None of this is meant to make you feel guilty about shopping, but rather to make the point that the environment and our mental health benefit when our pace of consumption is slowed down. Vivienne Westwood’s mantra “buy less, choose well” can be hard to achieve when we’re trapped in a fast fashion cycle, our wardrobes full of cheap clothing that’s falling apart at the seams and not enough money to afford more expensive sustainable brands.

We’re trapped in a fast fashion cycle, our wardrobes full of cheap clothing that’s falling apart at the seams and not enough money to afford more expensive sustainable brands.

Button shares the perspective shift that she experienced when she started apply the “mindful curation” philosophy to her home: “When I started to buy for the long term, I found myself thinking far more deeply about what I wanted out of my life in the future.”

Rewiring our brains to approach shopping differently

If the bad news is that fast fashion companies have been able to rewire our brains to encourage more wasteful habits, the good news is that we can train ourselves to take positive action.

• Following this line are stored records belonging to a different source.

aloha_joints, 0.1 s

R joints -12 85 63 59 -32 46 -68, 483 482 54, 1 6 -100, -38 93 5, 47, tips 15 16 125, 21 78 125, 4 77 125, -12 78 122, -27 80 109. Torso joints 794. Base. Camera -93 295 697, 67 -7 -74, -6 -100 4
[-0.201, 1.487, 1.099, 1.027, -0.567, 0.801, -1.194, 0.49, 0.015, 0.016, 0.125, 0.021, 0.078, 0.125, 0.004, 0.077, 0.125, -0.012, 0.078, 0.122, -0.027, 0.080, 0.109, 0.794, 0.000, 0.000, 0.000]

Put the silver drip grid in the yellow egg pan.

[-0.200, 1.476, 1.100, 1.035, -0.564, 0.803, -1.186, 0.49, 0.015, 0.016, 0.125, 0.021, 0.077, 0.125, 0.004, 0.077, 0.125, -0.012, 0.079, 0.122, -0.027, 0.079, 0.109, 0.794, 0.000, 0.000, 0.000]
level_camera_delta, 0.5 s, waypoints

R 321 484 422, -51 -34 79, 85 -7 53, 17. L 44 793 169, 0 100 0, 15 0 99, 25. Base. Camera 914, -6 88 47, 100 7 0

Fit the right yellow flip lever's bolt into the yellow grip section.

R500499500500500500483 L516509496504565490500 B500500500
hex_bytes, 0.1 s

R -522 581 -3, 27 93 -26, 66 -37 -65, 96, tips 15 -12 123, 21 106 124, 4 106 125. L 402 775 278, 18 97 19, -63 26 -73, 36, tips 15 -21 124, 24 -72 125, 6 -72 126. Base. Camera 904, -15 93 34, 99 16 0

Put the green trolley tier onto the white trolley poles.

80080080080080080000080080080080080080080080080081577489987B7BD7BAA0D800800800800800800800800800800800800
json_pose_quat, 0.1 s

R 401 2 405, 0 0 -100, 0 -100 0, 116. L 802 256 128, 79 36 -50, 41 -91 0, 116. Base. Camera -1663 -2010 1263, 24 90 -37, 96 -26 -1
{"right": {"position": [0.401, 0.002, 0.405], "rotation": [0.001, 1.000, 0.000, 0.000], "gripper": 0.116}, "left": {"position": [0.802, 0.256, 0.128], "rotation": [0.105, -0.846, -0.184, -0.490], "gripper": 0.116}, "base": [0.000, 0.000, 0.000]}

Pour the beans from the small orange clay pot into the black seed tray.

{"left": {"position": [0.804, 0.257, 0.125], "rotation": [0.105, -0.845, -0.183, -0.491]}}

Over a decade ago, I realized that my self-control wasn’t good enough to resist the urge to buy fast fashion if I walked around a store “just for inspiration.” I decided I had to stop going into places (or onto websites) where I’d be tempted to buy new things, unless I was ready to make a thoughtful and well-thought through purchase. After regular long periods of not buying any new clothes at all, I found that my hunger for new clothes lessened, and my eye for quality and longevity developed; when I saw fast fashion, the magic was no longer there for me, and it wasn’t hard not to buy it anymore because it wasn’t appealing at all.

By participating in projects like Remake’s No New Clothes Pledge, and pausing your purchasing for 90 days, you’ll be able to assess what’s already in your wardrobe, use the time you might have used for shopping to care for and repair your clothing, and save up for any well-researched and thought-through investments you might want to make after your break from shopping. If you desperately need an item of clothing in the meantime, you can get creative and borrow from a friend or family member’s wardrobe.

As Greenpeace put it, “To break free from the cycle of consumerism, we need to slow down.” By taking the time to figure out our own personal style, studying our wardrobes and figuring out what we actually need, and learning how to do basic repairs and care for our clothing to help it last longer (or using the money we would have spent on new clothing to pay for someone else to do repairs), we are challenging the fast fashion agenda. Sometimes, all you need to do to break out of a negative cycle is to pause for long enough that you see things a little more clearly.